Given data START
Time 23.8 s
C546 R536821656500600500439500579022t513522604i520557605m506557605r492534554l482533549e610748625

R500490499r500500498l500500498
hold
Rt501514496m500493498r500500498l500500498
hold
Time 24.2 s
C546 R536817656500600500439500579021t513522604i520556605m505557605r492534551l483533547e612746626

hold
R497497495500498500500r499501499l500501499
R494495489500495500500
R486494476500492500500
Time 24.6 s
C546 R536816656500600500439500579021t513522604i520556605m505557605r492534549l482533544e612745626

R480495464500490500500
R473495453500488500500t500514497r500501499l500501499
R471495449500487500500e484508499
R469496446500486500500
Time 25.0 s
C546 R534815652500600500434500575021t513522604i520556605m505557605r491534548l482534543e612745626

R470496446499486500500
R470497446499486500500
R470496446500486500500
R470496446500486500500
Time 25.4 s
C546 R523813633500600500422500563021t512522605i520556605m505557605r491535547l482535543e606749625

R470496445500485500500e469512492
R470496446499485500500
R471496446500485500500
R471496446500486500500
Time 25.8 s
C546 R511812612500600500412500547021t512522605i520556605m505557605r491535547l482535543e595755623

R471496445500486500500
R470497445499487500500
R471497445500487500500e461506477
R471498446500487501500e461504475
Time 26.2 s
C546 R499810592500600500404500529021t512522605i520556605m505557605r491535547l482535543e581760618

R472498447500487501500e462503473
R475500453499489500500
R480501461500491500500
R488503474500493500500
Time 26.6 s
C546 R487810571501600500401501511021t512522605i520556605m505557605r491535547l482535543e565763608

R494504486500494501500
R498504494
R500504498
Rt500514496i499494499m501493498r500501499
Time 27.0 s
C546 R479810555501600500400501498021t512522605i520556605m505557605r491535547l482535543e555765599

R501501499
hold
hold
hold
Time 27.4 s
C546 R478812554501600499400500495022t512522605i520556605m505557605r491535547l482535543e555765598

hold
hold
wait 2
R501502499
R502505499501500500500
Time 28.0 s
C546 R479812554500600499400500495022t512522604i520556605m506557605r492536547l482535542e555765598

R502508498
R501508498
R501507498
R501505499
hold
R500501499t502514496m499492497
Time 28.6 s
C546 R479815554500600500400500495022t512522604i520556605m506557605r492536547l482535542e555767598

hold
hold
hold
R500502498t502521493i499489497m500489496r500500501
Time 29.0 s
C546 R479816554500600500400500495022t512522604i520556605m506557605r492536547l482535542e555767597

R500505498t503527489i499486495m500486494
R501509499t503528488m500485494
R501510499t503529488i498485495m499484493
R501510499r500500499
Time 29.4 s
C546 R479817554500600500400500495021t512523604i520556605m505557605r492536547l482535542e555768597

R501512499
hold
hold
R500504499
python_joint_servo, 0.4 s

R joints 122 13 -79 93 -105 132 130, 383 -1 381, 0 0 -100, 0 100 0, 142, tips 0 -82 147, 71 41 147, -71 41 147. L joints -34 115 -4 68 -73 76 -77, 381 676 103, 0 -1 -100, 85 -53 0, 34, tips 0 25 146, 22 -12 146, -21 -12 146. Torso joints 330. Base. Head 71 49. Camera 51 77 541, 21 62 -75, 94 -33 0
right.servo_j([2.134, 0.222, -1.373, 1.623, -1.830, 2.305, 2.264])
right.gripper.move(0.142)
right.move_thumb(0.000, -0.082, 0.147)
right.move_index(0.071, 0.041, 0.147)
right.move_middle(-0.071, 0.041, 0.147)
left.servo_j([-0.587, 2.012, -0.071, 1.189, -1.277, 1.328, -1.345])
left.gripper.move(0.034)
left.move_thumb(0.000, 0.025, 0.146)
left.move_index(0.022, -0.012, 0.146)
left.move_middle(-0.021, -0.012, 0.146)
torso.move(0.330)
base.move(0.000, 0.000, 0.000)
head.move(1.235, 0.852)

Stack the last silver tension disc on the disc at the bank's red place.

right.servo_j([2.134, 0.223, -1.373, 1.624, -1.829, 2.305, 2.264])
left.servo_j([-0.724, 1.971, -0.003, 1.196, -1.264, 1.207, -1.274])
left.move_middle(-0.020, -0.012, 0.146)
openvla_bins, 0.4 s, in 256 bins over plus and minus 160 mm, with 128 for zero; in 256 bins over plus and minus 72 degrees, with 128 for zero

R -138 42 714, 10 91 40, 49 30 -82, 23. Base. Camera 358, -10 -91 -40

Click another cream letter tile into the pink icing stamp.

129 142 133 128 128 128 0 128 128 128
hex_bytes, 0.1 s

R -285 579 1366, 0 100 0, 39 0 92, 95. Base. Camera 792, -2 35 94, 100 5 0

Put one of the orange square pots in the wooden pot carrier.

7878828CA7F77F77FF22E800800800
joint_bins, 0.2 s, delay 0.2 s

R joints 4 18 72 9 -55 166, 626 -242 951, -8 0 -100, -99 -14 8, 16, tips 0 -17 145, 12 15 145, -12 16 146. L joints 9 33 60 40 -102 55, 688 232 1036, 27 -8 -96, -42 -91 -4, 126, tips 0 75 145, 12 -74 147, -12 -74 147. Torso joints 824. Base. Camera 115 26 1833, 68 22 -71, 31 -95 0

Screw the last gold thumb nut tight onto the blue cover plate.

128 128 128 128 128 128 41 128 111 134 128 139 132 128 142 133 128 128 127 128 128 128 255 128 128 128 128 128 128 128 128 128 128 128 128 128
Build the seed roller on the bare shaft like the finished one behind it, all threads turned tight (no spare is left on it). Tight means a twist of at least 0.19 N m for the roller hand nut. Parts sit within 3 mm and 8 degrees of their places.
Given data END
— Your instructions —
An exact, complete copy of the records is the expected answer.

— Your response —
Time 23.8 s
C546 R536821656500600500439500579022t513522604i520557605m506557605r492534554l482533549e610748625

R500490499r500500498l500500498
hold
Rt501514496m500493498r500500498l500500498
hold
Time 24.2 s
C546 R536817656500600500439500579021t513522604i520556605m505557605r492534551l483533547e612746626

hold
R497497495500498500500r499501499l500501499
R494495489500495500500
R486494476500492500500
Time 24.6 s
C546 R536816656500600500439500579021t513522604i520556605m505557605r492534549l482533544e612745626

R480495464500490500500
R473495453500488500500t500514497r500501499l500501499
R471495449500487500500e484508499
R469496446500486500500
Time 25.0 s
C546 R534815652500600500434500575021t513522604i520556605m505557605r491534548l482534543e612745626

R470496446499486500500
R470497446499486500500
R470496446500486500500
R470496446500486500500
Time 25.4 s
C546 R523813633500600500422500563021t512522605i520556605m505557605r491535547l482535543e606749625

R470496445500485500500e469512492
R470496446499485500500
R471496446500485500500
R471496446500486500500
Time 25.8 s
C546 R511812612500600500412500547021t512522605i520556605m505557605r491535547l482535543e595755623

R471496445500486500500
R470497445499487500500
R471497445500487500500e461506477
R471498446500487501500e461504475
Time 26.2 s
C546 R499810592500600500404500529021t512522605i520556605m505557605r491535547l482535543e581760618

R472498447500487501500e462503473
R475500453499489500500
R480501461500491500500
R488503474500493500500
Time 26.6 s
C546 R487810571501600500401501511021t512522605i520556605m505557605r491535547l482535543e565763608

R494504486500494501500
R498504494
R500504498
Rt500514496i499494499m501493498r500501499
Time 27.0 s
C546 R479810555501600500400501498021t512522605i520556605m505557605r491535547l482535543e555765599

R501501499
hold
hold
hold
Time 27.4 s
C546 R478812554501600499400500495022t512522605i520556605m505557605r491535547l482535543e555765598

hold
hold
wait 2
R501502499
R502505499501500500500
Time 28.0 s
C546 R479812554500600499400500495022t512522604i520556605m506557605r492536547l482535542e555765598

R502508498
R501508498
R501507498
R501505499
hold
R500501499t502514496m499492497
Time 28.6 s
C546 R479815554500600500400500495022t512522604i520556605m506557605r492536547l482535542e555767598

hold
hold
hold
R500502498t502521493i499489497m500489496r500500501
Time 29.0 s
C546 R479816554500600500400500495022t512522604i520556605m506557605r492536547l482535542e555767597

R500505498t503527489i499486495m500486494
R501509499t503528488m500485494
R501510499t503529488i498485495m499484493
R501510499r500500499
Time 29.4 s
C546 R479817554500600500400500495021t512523604i520556605m505557605r492536547l482535542e555768597

R501512499
hold
hold
R500504499
python_joint_servo, 0.4 s

R joints 122 13 -79 93 -105 132 130, 383 -1 381, 0 0 -100, 0 100 0, 142, tips 0 -82 147, 71 41 147, -71 41 147. L joints -34 115 -4 68 -73 76 -77, 381 676 103, 0 -1 -100, 85 -53 0, 34, tips 0 25 146, 22 -12 146, -21 -12 146. Torso joints 330. Base. Head 71 49. Camera 51 77 541, 21 62 -75, 94 -33 0
right.servo_j([2.134, 0.222, -1.373, 1.623, -1.830, 2.305, 2.264])
right.gripper.move(0.142)
right.move_thumb(0.000, -0.082, 0.147)
right.move_index(0.071, 0.041, 0.147)
right.move_middle(-0.071, 0.041, 0.147)
left.servo_j([-0.587, 2.012, -0.071, 1.189, -1.277, 1.328, -1.345])
left.gripper.move(0.034)
left.move_thumb(0.000, 0.025, 0.146)
left.move_index(0.022, -0.012, 0.146)
left.move_middle(-0.021, -0.012, 0.146)
torso.move(0.330)
base.move(0.000, 0.000, 0.000)
head.move(1.235, 0.852)

Stack the last silver tension disc on the disc at the bank's red place.

right.servo_j([2.134, 0.223, -1.373, 1.624, -1.829, 2.305, 2.264])
left.servo_j([-0.724, 1.971, -0.003, 1.196, -1.264, 1.207, -1.274])
left.move_middle(-0.020, -0.012, 0.146)
openvla_bins, 0.4 s, in 256 bins over plus and minus 160 mm, with 128 for zero; in 256 bins over plus and minus 72 degrees, with 128 for zero

R -138 42 714, 10 91 40, 49 30 -82, 23. Base. Camera 358, -10 -91 -40

Click another cream letter tile into the pink icing stamp.

129 142 133 128 128 128 0 128 128 128
hex_bytes, 0.1 s

R -285 579 1366, 0 100 0, 39 0 92, 95. Base. Camera 792, -2 35 94, 100 5 0

Put one of the orange square pots in the wooden pot carrier.

7878828CA7F77F77FF22E800800800
joint_bins, 0.2 s, delay 0.2 s

R joints 4 18 72 9 -55 166, 626 -242 951, -8 0 -100, -99 -14 8, 16, tips 0 -17 145, 12 15 145, -12 16 146. L joints 9 33 60 40 -102 55, 688 232 1036, 27 -8 -96, -42 -91 -4, 126, tips 0 75 145, 12 -74 147, -12 -74 147. Torso joints 824. Base. Camera 115 26 1833, 68 22 -71, 31 -95 0

Screw the last gold thumb nut tight onto the blue cover plate.

128 128 128 128 128 128 41 128 111 134 128 139 132 128 142 133 128 128 127 128 128 128 255 128 128 128 128 128 128 128 128 128 128 128 128 128
Build the seed roller on the bare shaft like the finished one behind it, all threads turned tight (no spare is left on it). Tight means a twist of at least 0.19 N m for the roller hand nut. Parts sit within 3 mm and 8 degrees of their places.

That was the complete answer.